AI is the New Electricity, But Learning is the Real Enabler
Driving past Stonehenge after Storm Goretti had swept through Cornwall, I was listening to the radio. The hedgerows were battered, the sky still unsettled and those ancient stones stood exactly where they always have, quiet, enduring and unconcerned with the weather.
It was in that moment that technology correspondent Rory Cellan-Jones made an observation that stopped me mid-thought: Saying your company “uses AI” is like saying it “uses electricity”.
Surrounded by something that has lasted thousands of years, the comment struck a chord, because it perfectly described what I see every day, working with organisations trying to make AI deliver real value: AI isn’t the enabler – learning is.
From AI Adoption to Organisational Learning
As AI becomes embedded across platforms, products, and processes, the conversation has to move on.
The question is no longer: “How do we deploy AI?”

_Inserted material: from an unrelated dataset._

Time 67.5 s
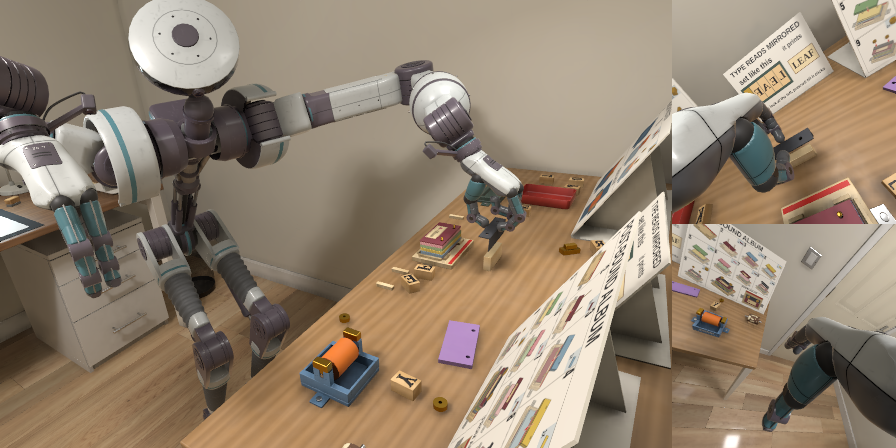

It is now: “What do our people need to learn for AI to make a difference?”
When electricity transformed industry, organisations didn’t just install cables. They learned new ways of working, new safety standards, new roles and entirely new mental models of productivity and then created new products!
AI demands the same and at speed.
Learn more about the essentials of AI for business in my recent AI Operating Models Insight.
Learning Is the Real Constraint on AI Value
In practice, most AI initiatives don’t stall because of technology. They stall because learning lags behind deployment.
People struggle to answer:
- What is this AI actually for in my role?
- When should I trust it and when should I challenge it?
- How does my judgement still matter?
- What do I do differently tomorrow?
And because the success of any technology initiative hinges on whether people adopt the new tool or not, if those questions aren’t answered, AI remains theoretical, and value stays locked in proof of concepts and backlogs.
This is why learning can no longer be treated as a phase, a programme, or a nice-to-have. It must become continuous, contextual, and embedded in work.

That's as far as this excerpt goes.